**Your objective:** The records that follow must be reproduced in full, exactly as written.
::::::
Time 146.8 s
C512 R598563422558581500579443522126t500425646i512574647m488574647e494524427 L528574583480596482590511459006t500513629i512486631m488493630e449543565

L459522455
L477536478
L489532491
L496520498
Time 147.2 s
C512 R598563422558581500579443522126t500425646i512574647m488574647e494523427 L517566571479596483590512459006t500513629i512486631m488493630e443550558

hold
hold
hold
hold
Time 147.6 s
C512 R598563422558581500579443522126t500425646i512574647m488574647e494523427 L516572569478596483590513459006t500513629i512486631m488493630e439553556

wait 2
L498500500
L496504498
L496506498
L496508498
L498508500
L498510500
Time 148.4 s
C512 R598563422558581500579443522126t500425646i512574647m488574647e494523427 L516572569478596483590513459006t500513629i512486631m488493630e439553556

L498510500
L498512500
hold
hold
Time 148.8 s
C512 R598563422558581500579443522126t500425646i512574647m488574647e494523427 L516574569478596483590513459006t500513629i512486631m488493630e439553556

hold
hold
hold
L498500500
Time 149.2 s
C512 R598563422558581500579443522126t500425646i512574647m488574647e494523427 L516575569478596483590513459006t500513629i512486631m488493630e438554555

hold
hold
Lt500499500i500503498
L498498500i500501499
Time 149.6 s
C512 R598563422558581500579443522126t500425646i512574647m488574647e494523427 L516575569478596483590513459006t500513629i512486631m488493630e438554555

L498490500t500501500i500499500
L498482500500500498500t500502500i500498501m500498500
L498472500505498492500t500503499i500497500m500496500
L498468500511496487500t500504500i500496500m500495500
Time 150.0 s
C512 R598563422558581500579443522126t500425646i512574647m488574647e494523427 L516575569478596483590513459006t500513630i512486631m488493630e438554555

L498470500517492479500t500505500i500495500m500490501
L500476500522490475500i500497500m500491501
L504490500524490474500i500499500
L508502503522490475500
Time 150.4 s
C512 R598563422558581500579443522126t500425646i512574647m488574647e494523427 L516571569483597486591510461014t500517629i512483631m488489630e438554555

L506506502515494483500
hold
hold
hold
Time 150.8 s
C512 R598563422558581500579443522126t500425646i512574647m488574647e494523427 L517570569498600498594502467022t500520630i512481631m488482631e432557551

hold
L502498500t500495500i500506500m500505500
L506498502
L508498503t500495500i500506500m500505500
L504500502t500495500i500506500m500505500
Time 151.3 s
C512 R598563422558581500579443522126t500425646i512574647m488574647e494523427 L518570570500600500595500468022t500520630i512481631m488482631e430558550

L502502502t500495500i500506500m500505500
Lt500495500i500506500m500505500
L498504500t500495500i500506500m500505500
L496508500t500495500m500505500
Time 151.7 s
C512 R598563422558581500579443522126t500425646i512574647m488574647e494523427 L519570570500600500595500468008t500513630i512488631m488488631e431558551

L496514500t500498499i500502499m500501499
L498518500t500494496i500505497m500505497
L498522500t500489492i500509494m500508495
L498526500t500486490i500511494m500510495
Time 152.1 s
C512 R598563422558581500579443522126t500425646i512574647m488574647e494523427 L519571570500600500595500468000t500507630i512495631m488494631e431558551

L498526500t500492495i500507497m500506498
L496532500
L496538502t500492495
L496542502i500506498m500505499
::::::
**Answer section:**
Time 146.8 s
C512 R598563422558581500579443522126t500425646i512574647m488574647e494524427 L528574583480596482590511459006t500513629i512486631m488493630e449543565

L459522455
L477536478
L489532491
L496520498
Time 147.2 s
C512 R598563422558581500579443522126t500425646i512574647m488574647e494523427 L517566571479596483590512459006t500513629i512486631m488493630e443550558

hold
hold
hold
hold
Time 147.6 s
C512 R598563422558581500579443522126t500425646i512574647m488574647e494523427 L516572569478596483590513459006t500513629i512486631m488493630e439553556

wait 2
L498500500
L496504498
L496506498
L496508498
L498508500
L498510500
Time 148.4 s
C512 R598563422558581500579443522126t500425646i512574647m488574647e494523427 L516572569478596483590513459006t500513629i512486631m488493630e439553556

L498510500
L498512500
hold
hold
Time 148.8 s
C512 R598563422558581500579443522126t500425646i512574647m488574647e494523427 L516574569478596483590513459006t500513629i512486631m488493630e439553556

hold
hold
hold
L498500500
Time 149.2 s
C512 R598563422558581500579443522126t500425646i512574647m488574647e494523427 L516575569478596483590513459006t500513629i512486631m488493630e438554555

hold
hold
Lt500499500i500503498
L498498500i500501499
Time 149.6 s
C512 R598563422558581500579443522126t500425646i512574647m488574647e494523427 L516575569478596483590513459006t500513629i512486631m488493630e438554555

L498490500t500501500i500499500
L498482500500500498500t500502500i500498501m500498500
L498472500505498492500t500503499i500497500m500496500
L498468500511496487500t500504500i500496500m500495500
Time 150.0 s
C512 R598563422558581500579443522126t500425646i512574647m488574647e494523427 L516575569478596483590513459006t500513630i512486631m488493630e438554555

L498470500517492479500t500505500i500495500m500490501
L500476500522490475500i500497500m500491501
L504490500524490474500i500499500
L508502503522490475500
Time 150.4 s
C512 R598563422558581500579443522126t500425646i512574647m488574647e494523427 L516571569483597486591510461014t500517629i512483631m488489630e438554555

L506506502515494483500
hold
hold
hold
Time 150.8 s
C512 R598563422558581500579443522126t500425646i512574647m488574647e494523427 L517570569498600498594502467022t500520630i512481631m488482631e432557551

hold
L502498500t500495500i500506500m500505500
L506498502
L508498503t500495500i500506500m500505500
L504500502t500495500i500506500m500505500
Time 151.3 s
C512 R598563422558581500579443522126t500425646i512574647m488574647e494523427 L518570570500600500595500468022t500520630i512481631m488482631e430558550

L502502502t500495500i500506500m500505500
Lt500495500i500506500m500505500
L498504500t500495500i500506500m500505500
L496508500t500495500m500505500
Time 151.7 s
C512 R598563422558581500579443522126t500425646i512574647m488574647e494523427 L519570570500600500595500468008t500513630i512488631m488488631e431558551

L496514500t500498499i500502499m500501499
L498518500t500494496i500505497m500505497
L498522500t500489492i500509494m500508495
L498526500t500486490i500511494m500510495
Time 152.1 s
C512 R598563422558581500579443522126t500425646i512574647m488574647e494523427 L519571570500600500595500468000t500507630i512495631m488494631e431558551

L498526500t500492495i500507497m500506498
L496532500
L496538502t500492495
L496542502i500506498m500505499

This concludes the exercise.